A man at a state psychiatric hospital in Albany, New York. I was volunteering as an aide on a ward through a university program. He was lonely and withdrawn and very paranoid. I tried to befriend him, but it was frightening to him for a long while. Finally, he showed me his notebook which was filled with pictures of penises and various symbols that didn't mean anything. He wanted me to understand something but he couldn't articulate it very well and I didn't understand it.
A man in a group therapy at the VA hospital in San Francisco. I was a co-therapist in a group for psychotic patients which was designed to try to help people stay oriented to reality.
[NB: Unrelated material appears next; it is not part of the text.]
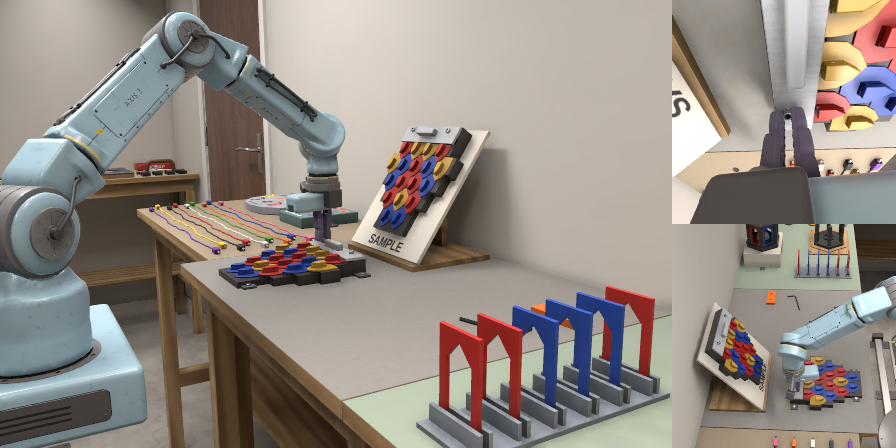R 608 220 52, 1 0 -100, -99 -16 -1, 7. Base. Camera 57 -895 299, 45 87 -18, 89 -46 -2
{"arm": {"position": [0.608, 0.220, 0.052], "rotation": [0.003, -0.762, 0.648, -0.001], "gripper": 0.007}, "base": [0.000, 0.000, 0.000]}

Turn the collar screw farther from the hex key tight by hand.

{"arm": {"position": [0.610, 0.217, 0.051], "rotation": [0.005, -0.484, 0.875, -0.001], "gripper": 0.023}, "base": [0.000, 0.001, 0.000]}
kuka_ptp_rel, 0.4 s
This fellow was very psychotic and actively hallucinating. He locked eyes with me and told me that he was in communication with the captain of a space ship that was orbiting the earth. I told him it was a hallucination. He didn't believe me at all.
A woman in another group at the Yale Psychiatric Institute. Her illness was very chronic but managed reasonably well with medication. She was oriented but continued to hear voices. She could talk about it as something she had to deal with, and understood that it was a hallucination she was hearing.
Walking in New York City one day near the Guggenheim museum, a man muttering to himself who was not on a cell phone. I must have glanced at him funny or something because he started yelling at me. I was embarrassed and walked away quickly.
At the VA hospital and watching the patients smoke their cigarettes. Some of them have tics and other symptoms of tardive dyskinesia. There is a compulsive quality to the smoking that I've always found fascinating. No one smokes as hard as a person being treated for schizophrenia. Lots more impressions in my head but this many ought to do.
It would be most helpful if some brave soul would step up and share their experience of psychosis. This could be a personal account of having experienced psychosis, or it could be from the perspective of someone who cares about someone who deals with psychosis. As we share our experiences with one another, the opportunity for mutual support grows.
What have your experiences of psychosis been like?